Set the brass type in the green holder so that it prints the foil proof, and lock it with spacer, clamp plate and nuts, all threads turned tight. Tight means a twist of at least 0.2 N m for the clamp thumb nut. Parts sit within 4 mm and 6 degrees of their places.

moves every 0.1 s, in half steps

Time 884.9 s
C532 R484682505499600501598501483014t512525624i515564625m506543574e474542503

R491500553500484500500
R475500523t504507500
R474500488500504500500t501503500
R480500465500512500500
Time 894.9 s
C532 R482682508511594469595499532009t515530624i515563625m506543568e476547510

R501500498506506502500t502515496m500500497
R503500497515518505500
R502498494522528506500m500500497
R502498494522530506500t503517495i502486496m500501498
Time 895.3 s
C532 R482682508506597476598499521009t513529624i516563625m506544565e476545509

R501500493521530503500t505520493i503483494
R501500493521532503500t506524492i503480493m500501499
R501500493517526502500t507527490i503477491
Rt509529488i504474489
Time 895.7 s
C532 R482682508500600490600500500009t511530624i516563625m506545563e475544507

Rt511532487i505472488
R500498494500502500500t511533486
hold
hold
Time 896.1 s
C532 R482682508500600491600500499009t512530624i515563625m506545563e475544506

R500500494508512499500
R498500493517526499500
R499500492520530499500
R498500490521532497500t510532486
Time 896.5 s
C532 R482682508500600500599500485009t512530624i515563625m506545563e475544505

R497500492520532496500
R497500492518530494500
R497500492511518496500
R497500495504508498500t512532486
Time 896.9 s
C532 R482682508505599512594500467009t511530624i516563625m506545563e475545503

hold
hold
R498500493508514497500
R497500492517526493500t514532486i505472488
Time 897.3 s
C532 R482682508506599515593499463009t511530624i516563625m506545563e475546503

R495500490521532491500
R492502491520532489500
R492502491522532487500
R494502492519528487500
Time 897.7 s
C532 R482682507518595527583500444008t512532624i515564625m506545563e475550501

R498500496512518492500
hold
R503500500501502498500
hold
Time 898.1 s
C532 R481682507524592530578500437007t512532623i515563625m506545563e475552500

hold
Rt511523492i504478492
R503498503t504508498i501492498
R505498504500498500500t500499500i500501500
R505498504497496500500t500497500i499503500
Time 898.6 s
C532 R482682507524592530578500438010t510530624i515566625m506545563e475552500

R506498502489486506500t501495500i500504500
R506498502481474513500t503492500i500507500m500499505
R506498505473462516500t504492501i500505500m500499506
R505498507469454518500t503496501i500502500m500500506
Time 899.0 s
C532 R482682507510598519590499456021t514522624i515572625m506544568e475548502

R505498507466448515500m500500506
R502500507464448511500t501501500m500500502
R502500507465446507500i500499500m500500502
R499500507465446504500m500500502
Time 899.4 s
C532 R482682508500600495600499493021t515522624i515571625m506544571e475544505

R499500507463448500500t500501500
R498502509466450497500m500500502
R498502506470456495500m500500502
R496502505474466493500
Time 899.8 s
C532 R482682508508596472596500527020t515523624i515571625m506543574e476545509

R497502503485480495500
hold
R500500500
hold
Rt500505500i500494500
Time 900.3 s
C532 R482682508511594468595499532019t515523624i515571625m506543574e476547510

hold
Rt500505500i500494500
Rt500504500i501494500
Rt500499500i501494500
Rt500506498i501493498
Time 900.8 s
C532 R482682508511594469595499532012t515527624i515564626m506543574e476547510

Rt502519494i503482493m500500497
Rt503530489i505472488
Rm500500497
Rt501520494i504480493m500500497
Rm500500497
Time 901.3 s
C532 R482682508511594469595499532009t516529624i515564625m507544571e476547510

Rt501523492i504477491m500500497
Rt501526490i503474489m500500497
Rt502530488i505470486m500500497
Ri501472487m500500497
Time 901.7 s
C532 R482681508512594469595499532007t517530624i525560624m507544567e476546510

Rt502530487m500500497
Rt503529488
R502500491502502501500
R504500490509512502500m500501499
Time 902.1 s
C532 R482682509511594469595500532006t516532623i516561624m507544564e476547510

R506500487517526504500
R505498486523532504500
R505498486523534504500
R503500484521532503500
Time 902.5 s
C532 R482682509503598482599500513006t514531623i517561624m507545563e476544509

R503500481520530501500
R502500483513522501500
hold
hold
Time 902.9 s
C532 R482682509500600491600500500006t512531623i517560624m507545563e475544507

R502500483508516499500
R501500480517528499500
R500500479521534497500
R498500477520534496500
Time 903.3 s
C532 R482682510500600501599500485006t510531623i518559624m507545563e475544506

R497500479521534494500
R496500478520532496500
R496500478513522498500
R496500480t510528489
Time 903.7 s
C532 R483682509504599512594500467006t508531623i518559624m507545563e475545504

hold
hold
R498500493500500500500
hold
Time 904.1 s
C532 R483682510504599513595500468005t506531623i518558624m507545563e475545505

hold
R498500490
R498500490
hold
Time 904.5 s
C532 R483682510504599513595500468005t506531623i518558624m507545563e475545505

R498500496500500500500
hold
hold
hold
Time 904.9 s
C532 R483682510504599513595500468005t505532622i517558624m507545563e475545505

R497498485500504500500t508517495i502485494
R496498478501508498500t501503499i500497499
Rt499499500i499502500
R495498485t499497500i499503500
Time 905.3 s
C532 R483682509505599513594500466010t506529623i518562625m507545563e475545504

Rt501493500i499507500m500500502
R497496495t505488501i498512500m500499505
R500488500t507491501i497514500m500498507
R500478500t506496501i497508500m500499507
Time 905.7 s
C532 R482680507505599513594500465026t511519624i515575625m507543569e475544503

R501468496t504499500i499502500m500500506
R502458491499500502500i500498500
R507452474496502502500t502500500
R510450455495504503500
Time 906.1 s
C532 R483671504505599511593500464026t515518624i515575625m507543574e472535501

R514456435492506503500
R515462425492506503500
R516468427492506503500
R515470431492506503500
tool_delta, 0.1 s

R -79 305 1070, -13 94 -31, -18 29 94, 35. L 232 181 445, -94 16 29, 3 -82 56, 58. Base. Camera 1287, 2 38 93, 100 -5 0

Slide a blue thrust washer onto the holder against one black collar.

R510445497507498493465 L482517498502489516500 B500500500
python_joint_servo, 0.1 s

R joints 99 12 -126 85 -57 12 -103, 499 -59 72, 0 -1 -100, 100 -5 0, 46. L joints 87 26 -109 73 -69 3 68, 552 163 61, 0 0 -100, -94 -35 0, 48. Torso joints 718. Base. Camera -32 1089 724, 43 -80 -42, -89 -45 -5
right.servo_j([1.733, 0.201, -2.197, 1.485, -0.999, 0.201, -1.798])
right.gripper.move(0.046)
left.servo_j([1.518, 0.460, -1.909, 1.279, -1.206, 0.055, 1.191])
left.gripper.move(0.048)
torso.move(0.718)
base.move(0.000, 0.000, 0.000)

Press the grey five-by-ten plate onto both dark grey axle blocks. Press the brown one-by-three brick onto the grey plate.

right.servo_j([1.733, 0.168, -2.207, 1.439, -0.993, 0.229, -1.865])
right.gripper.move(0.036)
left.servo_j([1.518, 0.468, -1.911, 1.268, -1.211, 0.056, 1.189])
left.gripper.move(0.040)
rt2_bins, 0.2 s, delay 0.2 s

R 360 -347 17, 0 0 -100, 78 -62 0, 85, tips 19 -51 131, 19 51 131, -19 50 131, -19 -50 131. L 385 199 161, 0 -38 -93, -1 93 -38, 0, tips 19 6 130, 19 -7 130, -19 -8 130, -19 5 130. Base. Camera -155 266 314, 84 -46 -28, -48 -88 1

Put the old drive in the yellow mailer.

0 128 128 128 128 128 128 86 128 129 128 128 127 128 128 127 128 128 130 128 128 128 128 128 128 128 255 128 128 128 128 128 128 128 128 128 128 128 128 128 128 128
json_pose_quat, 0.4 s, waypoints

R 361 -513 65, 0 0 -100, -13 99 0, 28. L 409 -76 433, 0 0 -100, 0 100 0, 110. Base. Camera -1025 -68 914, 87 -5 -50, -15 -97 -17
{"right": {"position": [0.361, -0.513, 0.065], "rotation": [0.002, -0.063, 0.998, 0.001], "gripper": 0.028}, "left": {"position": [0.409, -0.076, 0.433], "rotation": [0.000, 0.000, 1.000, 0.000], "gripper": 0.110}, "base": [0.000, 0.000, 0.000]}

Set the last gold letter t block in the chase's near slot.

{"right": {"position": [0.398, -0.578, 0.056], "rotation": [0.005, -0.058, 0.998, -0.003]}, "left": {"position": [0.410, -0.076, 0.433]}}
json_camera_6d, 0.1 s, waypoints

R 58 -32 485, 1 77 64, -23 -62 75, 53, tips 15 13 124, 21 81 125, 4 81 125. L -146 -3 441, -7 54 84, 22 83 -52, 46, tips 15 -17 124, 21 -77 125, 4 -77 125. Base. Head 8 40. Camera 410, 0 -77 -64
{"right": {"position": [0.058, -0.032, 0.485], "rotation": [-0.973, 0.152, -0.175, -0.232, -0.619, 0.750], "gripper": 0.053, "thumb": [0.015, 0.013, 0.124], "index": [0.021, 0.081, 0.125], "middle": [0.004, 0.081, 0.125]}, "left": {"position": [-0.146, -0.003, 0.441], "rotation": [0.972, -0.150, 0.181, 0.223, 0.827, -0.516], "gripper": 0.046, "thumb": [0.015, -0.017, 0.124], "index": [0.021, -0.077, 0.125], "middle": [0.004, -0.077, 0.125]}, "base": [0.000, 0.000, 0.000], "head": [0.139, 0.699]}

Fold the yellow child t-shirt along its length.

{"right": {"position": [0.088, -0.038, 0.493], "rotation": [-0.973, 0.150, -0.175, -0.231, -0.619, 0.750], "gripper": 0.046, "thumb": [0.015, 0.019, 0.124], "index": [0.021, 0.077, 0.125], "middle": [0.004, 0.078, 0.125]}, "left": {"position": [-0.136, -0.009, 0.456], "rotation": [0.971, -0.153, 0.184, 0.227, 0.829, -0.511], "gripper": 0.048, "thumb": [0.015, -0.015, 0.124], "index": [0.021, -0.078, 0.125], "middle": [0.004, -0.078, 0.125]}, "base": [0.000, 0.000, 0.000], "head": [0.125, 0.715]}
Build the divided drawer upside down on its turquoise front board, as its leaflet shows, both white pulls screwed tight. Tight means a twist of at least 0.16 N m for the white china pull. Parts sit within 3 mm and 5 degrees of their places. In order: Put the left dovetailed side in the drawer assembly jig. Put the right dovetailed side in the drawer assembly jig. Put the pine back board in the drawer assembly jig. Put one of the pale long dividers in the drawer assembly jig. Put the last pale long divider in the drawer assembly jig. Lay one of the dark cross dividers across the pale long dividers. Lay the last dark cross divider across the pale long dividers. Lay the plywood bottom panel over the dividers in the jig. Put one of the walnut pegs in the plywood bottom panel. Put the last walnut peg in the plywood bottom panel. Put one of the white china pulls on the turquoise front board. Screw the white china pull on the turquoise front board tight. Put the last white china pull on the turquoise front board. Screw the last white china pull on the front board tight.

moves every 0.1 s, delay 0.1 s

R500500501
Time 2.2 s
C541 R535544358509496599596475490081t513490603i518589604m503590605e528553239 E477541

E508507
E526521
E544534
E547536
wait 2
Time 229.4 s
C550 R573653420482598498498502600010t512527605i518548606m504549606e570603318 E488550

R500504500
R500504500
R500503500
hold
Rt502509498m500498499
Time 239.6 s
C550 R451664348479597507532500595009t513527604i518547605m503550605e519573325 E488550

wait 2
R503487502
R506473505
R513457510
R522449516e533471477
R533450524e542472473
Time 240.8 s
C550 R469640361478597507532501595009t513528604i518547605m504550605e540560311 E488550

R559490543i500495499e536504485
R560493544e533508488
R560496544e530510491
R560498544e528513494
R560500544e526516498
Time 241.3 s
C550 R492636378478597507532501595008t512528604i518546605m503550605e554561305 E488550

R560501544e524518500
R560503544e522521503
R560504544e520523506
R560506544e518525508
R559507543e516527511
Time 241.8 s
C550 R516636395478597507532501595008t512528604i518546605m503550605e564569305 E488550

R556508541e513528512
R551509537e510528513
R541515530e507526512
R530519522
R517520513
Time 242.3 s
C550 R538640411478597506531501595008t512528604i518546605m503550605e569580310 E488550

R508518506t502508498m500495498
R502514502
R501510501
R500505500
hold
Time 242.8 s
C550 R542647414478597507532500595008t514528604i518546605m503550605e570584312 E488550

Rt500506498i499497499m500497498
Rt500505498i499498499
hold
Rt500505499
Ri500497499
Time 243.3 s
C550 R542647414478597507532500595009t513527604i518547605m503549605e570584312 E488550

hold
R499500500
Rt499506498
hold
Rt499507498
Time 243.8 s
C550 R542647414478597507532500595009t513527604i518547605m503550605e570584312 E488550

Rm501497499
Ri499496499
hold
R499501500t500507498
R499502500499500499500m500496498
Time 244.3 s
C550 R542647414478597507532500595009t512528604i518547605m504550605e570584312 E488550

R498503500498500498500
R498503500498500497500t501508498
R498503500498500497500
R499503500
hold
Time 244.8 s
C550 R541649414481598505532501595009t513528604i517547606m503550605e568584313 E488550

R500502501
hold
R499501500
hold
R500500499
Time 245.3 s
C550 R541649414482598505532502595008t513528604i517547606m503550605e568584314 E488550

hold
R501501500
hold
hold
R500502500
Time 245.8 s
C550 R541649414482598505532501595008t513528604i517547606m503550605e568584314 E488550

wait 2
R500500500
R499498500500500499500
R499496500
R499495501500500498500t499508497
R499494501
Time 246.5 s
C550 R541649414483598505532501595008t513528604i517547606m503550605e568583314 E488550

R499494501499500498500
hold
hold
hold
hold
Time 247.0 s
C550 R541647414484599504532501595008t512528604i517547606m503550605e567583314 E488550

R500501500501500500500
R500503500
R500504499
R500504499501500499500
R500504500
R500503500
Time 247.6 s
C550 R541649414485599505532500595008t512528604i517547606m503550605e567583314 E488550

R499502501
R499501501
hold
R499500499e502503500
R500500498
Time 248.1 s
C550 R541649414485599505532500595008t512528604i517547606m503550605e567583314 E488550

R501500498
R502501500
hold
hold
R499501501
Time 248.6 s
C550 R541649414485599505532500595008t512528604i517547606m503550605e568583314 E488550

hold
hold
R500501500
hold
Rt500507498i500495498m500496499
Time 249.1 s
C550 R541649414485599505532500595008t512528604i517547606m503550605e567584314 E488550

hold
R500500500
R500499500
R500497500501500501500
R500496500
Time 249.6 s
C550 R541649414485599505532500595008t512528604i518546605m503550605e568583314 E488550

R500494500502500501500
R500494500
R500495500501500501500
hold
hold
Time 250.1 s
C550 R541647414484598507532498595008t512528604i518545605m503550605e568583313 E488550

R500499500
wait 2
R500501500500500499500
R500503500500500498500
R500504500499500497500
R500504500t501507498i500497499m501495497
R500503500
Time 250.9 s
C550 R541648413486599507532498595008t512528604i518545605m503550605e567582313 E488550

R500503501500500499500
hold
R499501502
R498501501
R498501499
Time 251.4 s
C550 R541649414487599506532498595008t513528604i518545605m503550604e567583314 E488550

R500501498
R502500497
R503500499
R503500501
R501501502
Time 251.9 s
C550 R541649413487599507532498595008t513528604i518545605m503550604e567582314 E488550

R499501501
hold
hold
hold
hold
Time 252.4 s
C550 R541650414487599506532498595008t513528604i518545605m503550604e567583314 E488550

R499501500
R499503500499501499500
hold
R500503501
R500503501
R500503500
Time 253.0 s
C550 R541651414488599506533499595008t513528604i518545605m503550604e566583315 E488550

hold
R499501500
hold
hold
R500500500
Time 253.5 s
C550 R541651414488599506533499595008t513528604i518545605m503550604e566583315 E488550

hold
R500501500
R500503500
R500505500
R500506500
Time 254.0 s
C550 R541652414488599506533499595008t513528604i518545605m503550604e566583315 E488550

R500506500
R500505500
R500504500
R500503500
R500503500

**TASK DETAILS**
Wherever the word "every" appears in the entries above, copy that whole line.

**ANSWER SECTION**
moves every 0.1 s, in half steps
moves every 0.1 s, delay 0.1 s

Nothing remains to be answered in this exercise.